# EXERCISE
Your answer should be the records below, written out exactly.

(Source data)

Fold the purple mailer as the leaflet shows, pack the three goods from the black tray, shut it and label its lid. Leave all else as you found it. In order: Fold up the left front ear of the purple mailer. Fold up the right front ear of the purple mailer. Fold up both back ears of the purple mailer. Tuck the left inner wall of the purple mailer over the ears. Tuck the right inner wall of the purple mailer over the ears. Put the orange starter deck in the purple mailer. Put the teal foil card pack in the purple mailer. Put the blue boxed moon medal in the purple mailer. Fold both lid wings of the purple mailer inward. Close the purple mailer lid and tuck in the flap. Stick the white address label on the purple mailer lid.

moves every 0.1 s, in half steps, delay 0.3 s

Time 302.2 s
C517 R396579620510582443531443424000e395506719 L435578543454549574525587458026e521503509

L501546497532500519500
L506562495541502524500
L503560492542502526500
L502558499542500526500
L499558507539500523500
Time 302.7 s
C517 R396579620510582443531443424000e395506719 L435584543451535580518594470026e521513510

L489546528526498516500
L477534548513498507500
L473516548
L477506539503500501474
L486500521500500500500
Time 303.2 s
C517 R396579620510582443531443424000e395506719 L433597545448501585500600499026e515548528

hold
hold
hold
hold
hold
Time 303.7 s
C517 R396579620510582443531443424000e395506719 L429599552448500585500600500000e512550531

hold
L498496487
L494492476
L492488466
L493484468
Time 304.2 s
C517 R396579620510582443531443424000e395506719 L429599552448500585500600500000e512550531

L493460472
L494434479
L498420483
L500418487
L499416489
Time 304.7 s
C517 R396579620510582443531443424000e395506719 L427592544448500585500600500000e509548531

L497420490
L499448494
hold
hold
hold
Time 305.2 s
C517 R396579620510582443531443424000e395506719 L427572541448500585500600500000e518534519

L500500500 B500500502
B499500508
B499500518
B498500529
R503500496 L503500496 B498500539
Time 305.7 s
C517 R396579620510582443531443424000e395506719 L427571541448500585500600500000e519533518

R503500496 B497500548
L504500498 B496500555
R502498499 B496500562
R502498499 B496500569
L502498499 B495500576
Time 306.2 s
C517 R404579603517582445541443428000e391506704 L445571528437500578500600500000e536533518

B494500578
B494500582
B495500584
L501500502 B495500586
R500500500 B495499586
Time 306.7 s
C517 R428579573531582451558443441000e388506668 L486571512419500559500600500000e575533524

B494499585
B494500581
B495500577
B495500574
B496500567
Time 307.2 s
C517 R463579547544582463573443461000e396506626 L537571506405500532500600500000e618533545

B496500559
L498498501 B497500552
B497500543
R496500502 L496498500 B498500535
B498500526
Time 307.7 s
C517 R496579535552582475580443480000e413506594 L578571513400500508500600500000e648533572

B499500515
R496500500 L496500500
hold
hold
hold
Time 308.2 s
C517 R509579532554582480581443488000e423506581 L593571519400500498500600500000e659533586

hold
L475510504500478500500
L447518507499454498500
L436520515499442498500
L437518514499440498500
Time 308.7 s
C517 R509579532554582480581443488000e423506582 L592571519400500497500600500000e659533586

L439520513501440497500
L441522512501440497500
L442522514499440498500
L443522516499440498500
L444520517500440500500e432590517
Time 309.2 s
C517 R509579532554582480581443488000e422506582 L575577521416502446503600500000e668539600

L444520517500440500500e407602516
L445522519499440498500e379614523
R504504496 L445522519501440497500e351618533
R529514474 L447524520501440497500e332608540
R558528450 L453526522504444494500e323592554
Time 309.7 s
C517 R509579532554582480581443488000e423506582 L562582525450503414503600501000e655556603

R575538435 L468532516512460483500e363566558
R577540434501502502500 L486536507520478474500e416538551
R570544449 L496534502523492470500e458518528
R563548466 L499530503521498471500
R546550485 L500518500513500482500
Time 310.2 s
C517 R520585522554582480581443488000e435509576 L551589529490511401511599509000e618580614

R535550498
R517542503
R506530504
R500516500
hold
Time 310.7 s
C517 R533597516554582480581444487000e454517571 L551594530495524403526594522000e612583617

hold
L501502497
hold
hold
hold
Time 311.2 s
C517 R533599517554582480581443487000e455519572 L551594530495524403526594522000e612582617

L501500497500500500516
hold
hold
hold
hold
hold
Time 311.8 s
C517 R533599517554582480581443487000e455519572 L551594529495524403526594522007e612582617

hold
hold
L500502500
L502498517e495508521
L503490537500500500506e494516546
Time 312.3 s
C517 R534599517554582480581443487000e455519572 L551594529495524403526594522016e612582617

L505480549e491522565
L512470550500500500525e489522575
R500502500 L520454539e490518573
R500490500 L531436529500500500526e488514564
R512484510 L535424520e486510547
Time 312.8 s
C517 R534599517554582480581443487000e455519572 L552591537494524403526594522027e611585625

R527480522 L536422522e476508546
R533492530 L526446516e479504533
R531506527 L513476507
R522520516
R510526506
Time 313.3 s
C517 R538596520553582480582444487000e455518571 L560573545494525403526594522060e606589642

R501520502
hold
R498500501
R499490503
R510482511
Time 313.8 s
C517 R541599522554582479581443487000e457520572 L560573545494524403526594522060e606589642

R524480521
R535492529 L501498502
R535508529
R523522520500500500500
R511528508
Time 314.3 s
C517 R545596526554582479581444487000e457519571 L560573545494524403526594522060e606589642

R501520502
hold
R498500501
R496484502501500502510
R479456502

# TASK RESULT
Fold the purple mailer as the leaflet shows, pack the three goods from the black tray, shut it and label its lid. Leave all else as you found it. In order: Fold up the left front ear of the purple mailer. Fold up the right front ear of the purple mailer. Fold up both back ears of the purple mailer. Tuck the left inner wall of the purple mailer over the ears. Tuck the right inner wall of the purple mailer over the ears. Put the orange starter deck in the purple mailer. Put the teal foil card pack in the purple mailer. Put the blue boxed moon medal in the purple mailer. Fold both lid wings of the purple mailer inward. Close the purple mailer lid and tuck in the flap. Stick the white address label on the purple mailer lid.

moves every 0.1 s, in half steps, delay 0.3 s

Time 302.2 s
C517 R396579620510582443531443424000e395506719 L435578543454549574525587458026e521503509

L501546497532500519500
L506562495541502524500
L503560492542502526500
L502558499542500526500
L499558507539500523500
Time 302.7 s
C517 R396579620510582443531443424000e395506719 L435584543451535580518594470026e521513510

L489546528526498516500
L477534548513498507500
L473516548
L477506539503500501474
L486500521500500500500
Time 303.2 s
C517 R396579620510582443531443424000e395506719 L433597545448501585500600499026e515548528

hold
hold
hold
hold
hold
Time 303.7 s
C517 R396579620510582443531443424000e395506719 L429599552448500585500600500000e512550531

hold
L498496487
L494492476
L492488466
L493484468
Time 304.2 s
C517 R396579620510582443531443424000e395506719 L429599552448500585500600500000e512550531

L493460472
L494434479
L498420483
L500418487
L499416489
Time 304.7 s
C517 R396579620510582443531443424000e395506719 L427592544448500585500600500000e509548531

L497420490
L499448494
hold
hold
hold
Time 305.2 s
C517 R396579620510582443531443424000e395506719 L427572541448500585500600500000e518534519

L500500500 B500500502
B499500508
B499500518
B498500529
R503500496 L503500496 B498500539
Time 305.7 s
C517 R396579620510582443531443424000e395506719 L427571541448500585500600500000e519533518

R503500496 B497500548
L504500498 B496500555
R502498499 B496500562
R502498499 B496500569
L502498499 B495500576
Time 306.2 s
C517 R404579603517582445541443428000e391506704 L445571528437500578500600500000e536533518

B494500578
B494500582
B495500584
L501500502 B495500586
R500500500 B495499586
Time 306.7 s
C517 R428579573531582451558443441000e388506668 L486571512419500559500600500000e575533524

B494499585
B494500581
B495500577
B495500574
B496500567
Time 307.2 s
C517 R463579547544582463573443461000e396506626 L537571506405500532500600500000e618533545

B496500559
L498498501 B497500552
B497500543
R496500502 L496498500 B498500535
B498500526
Time 307.7 s
C517 R496579535552582475580443480000e413506594 L578571513400500508500600500000e648533572

B499500515
R496500500 L496500500
hold
hold
hold
Time 308.2 s
C517 R509579532554582480581443488000e423506581 L593571519400500498500600500000e659533586

hold
L475510504500478500500
L447518507499454498500
L436520515499442498500
L437518514499440498500
Time 308.7 s
C517 R509579532554582480581443488000e423506582 L592571519400500497500600500000e659533586

L439520513501440497500
L441522512501440497500
L442522514499440498500
L443522516499440498500
L444520517500440500500e432590517
Time 309.2 s
C517 R509579532554582480581443488000e422506582 L575577521416502446503600500000e668539600

L444520517500440500500e407602516
L445522519499440498500e379614523
R504504496 L445522519501440497500e351618533
R529514474 L447524520501440497500e332608540
R558528450 L453526522504444494500e323592554
Time 309.7 s
C517 R509579532554582480581443488000e423506582 L562582525450503414503600501000e655556603

R575538435 L468532516512460483500e363566558
R577540434501502502500 L486536507520478474500e416538551
R570544449 L496534502523492470500e458518528
R563548466 L499530503521498471500
R546550485 L500518500513500482500
Time 310.2 s
C517 R520585522554582480581443488000e435509576 L551589529490511401511599509000e618580614

R535550498
R517542503
R506530504
R500516500
hold
Time 310.7 s
C517 R533597516554582480581444487000e454517571 L551594530495524403526594522000e612583617

hold
L501502497
hold
hold
hold
Time 311.2 s
C517 R533599517554582480581443487000e455519572 L551594530495524403526594522000e612582617

L501500497500500500516
hold
hold
hold
hold
hold
Time 311.8 s
C517 R533599517554582480581443487000e455519572 L551594529495524403526594522007e612582617

hold
hold
L500502500
L502498517e495508521
L503490537500500500506e494516546
Time 312.3 s
C517 R534599517554582480581443487000e455519572 L551594529495524403526594522016e612582617

L505480549e491522565
L512470550500500500525e489522575
R500502500 L520454539e490518573
R500490500 L531436529500500500526e488514564
R512484510 L535424520e486510547
Time 312.8 s
C517 R534599517554582480581443487000e455519572 L552591537494524403526594522027e611585625

R527480522 L536422522e476508546
R533492530 L526446516e479504533
R531506527 L513476507
R522520516
R510526506
Time 313.3 s
C517 R538596520553582480582444487000e455518571 L560573545494525403526594522060e606589642

R501520502
hold
R498500501
R499490503
R510482511
Time 313.8 s
C517 R541599522554582479581443487000e457520572 L560573545494524403526594522060e606589642

R524480521
R535492529 L501498502
R535508529
R523522520500500500500
R511528508
Time 314.3 s
C517 R545596526554582479581444487000e457519571 L560573545494524403526594522060e606589642

R501520502
hold
R498500501
R496484502501500502510
R479456502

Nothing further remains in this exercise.